2. There has been quite some research on distribution-free approximation methods (e.g., "Distribution-Free Statistical Methods" book by J. S. Maritz). It would be good to give a more formal definition of your notion of distribution-free estimation (end of page 1); What is the exact difference between distribution free estimation and standard nonparametric estimation? Does distribution free estimation imply systematically smaller deviation for skewed data distributions and if it is the case can you prove it?
3. The series of optimizations you propose (Section 5 and 6) seem to be quite convoluted for the relatively standard problem you consider. In the end, the problem boils down to some hierarchical aggregation of the LCVs, plus interpolation and random sampling. It would be interesting to compare your approach to a more naïve approach using binary trees to sample and aggregate the LCVs in a parallel manner.
4. About the indexing method: How is the amplify parameter A chosen and what is the value you used for the experiments? 5. Property 2: what do you mean by "consistent"? 6. Why is the latency of the pull method (Section 5.3) smaller? Given an efficient update scheme, the push method should have a smaller latency, as it requires fewer messages. 7. Also, why does it reduce the propagation error?
8. The discussion on the index update threshold is in my opinion inadequate. First, you should clearly define the notion of "updating message". You should differentiate the cases when a peer disconnects from the network (lots of updates on close values in the hash space), enters the network (series of inserts based on the hash values of the tuples the peer brings) or updates one of its entries. 9. Also, contrary to what you say, insertions and deletions are typically not "counteractive operators" (both result in an update on the density function, except on the very rare occasions when an insertion coincides with a deletion on the same key).

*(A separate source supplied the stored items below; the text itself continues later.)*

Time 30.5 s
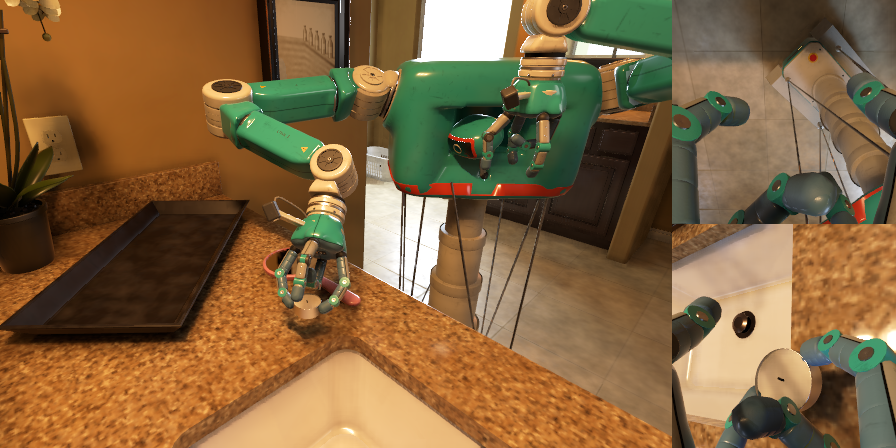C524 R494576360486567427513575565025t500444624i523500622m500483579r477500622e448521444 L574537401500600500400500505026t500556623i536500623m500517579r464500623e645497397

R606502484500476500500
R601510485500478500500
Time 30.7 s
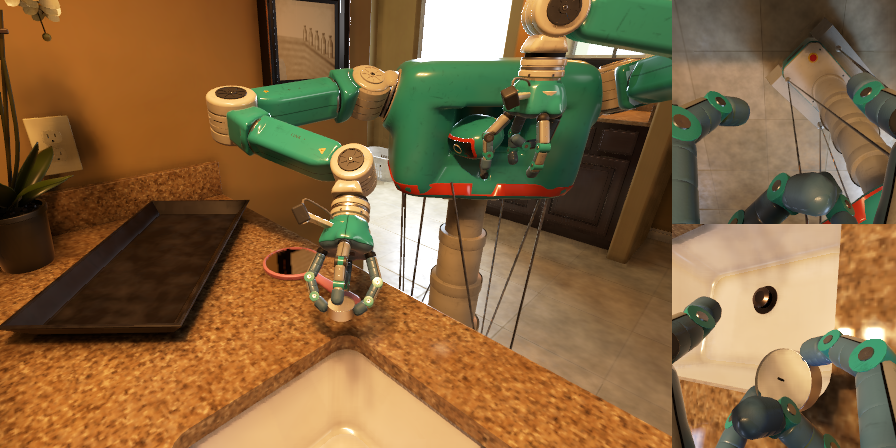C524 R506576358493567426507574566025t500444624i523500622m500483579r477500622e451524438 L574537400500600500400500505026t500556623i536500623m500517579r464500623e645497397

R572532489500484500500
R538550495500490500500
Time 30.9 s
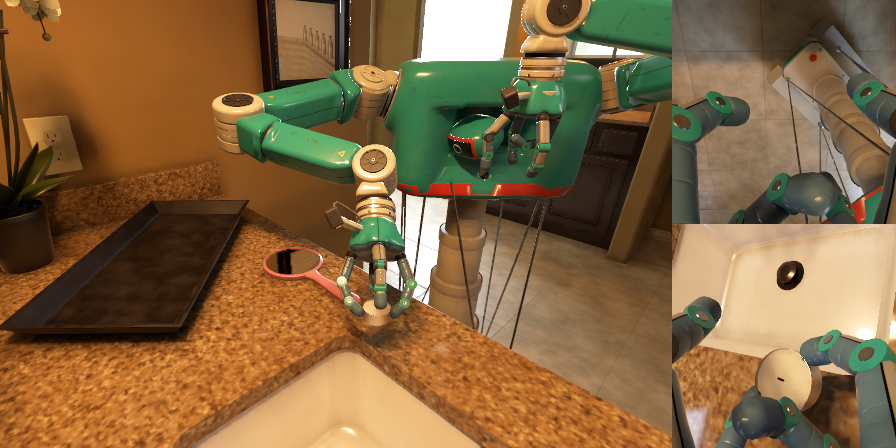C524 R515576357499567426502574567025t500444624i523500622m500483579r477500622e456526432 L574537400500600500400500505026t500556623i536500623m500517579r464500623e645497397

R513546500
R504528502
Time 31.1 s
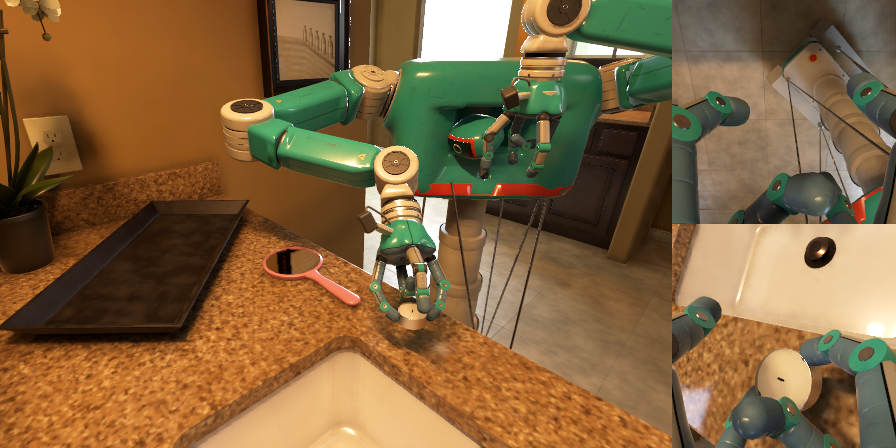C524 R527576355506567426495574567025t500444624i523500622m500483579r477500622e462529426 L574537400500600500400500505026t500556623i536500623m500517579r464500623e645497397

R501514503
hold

10. In the end, what is the communication cost for computing CFDF with the concurrent method given a fixed update threshold?
The experimental evaluation section is not detailed enough, and thus the experiments non-repeatable. You argue that one cannot apply standard density estimation to P2P systems because (i) it is impossible to maintain a global index, (ii) index keys change over time, and (iii) peers join and leave the system over time. However, none of these reasons is examined in detail in the experimental evaluation. 11. In the simulation setting considered (10000 peers, each holding 20 tuples), a centralized index would be easy to build (index holding 200000 entries built for example using one broadcast query). 12. The method used to determine the time when the peers join / leave the network is simply not explained. 13. Basically, there is no result taking into account churn (all the methods always converge). 14. The communication cost (e.g., Figure 4, 6) seems to grow linearly with the number of peers. 15. The number of tuples per peer (twenty) is unrealistically low. The comparison study is extremely limited. 16. Only one alternative method is implemented (reference [26]), without giving any detail on the exact setting. 17. It is not clear what is taken into account in the number of routing hops ("time"). 18. Other naïve approaches (e.g., simplistic sampling based on histograms, [3]) should be implemented and compared to the method proposed. 19. Also, you should explain in detail under which circumstances your method performs better than other methods (Figure 11 shows a slightly faster convergence than [26]; does this hold for other distributions or settings? Is the relative error in the end always comparable to the one given by [26] or can you achieve better results in highly dynamic environments?).
Finally, the presentation of the paper is well below Sigmod standards. 20. There are too many typos, grammatical mistakes, presentation flaws, and random or somewhat disconnected sentences. The technical sections of the paper should be rewritten and a native speaker should revise the entire paper. The performance evaluation section, in particular, should be rewritten to provide all necessary details in order for a third-party to repeat the experiments.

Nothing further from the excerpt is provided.